Duh yourself, fuckhead. Bush cut capital gains, the economy tanked. Bush later gives out personal tax credits, stock market starts to rise. (Job market still sucks, but hey...) Once again, Keynes wins, supply-side loses--even with their poster child in charge.
You're missing the point. You're still trying to use the Slashdot definition of hacker/cracker. To the entire rest of the world, a hacker is what you would call a cracker. It's pointless to discuss some sort of difference between the terms.

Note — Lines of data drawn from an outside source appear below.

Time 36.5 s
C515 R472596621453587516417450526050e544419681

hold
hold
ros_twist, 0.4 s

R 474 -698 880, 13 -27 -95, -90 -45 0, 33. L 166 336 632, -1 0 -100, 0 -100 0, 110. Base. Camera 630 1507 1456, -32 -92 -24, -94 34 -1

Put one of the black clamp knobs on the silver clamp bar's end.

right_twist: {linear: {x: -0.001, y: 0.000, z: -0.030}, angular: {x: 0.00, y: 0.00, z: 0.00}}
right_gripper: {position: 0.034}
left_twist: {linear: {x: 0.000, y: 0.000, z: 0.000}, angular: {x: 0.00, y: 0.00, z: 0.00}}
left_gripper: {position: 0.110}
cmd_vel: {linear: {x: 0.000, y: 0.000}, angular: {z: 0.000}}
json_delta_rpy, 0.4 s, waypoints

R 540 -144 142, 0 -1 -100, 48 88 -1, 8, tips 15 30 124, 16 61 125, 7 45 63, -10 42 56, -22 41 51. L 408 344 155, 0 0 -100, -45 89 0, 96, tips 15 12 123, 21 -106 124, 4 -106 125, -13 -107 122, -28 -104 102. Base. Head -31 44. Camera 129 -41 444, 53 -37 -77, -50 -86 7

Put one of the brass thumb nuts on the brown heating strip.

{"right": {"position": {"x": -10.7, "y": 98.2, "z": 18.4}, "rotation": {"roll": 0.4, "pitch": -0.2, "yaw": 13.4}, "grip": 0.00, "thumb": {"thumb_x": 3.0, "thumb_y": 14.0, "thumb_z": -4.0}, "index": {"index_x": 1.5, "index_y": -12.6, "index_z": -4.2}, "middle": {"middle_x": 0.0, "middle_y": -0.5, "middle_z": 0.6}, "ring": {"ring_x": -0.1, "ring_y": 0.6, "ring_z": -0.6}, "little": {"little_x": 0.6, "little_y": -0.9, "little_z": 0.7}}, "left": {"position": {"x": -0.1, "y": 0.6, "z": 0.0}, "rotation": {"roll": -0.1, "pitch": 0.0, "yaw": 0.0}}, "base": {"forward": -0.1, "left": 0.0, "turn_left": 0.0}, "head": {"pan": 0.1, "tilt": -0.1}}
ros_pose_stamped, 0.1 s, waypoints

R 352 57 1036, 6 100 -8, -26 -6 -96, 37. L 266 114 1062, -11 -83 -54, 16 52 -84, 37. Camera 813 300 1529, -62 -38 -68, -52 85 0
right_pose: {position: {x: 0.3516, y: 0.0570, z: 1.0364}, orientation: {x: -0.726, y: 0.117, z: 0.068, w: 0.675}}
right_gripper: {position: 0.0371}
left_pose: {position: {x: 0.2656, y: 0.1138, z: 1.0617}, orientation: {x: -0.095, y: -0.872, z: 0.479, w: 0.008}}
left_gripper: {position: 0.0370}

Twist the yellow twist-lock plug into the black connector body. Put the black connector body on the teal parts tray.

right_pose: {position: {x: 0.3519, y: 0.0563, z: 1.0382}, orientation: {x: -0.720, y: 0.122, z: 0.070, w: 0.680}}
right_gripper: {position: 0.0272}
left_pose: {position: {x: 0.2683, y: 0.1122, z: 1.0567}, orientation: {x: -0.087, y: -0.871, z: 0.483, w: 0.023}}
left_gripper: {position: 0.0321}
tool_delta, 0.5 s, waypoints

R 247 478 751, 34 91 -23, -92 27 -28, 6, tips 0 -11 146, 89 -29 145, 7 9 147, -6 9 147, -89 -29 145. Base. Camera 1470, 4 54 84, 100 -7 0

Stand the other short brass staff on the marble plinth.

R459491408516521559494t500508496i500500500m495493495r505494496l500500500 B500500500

No, YOU"RE missing the point. You stopped quoting me as soon as I got to the point--is that where you stopped reading? It's not just a matter of pickiness over words or wanting to look cool--it's stopping the media, the government, all organized authority from equating playful behavior with criminal behavior, in all walks of life.
The whole hacker/cracker thing is just old Linux veterans trying to feel cool and be called "hackers" without doing illegal things. The rest of the world isn't gonna buy it because RMS said so, sorry.
I dunno, most of the dictionary.com entries linked to above at least gave both definitions, sometimes insisting on a distinction. Language is power--giving up words is giving up everything.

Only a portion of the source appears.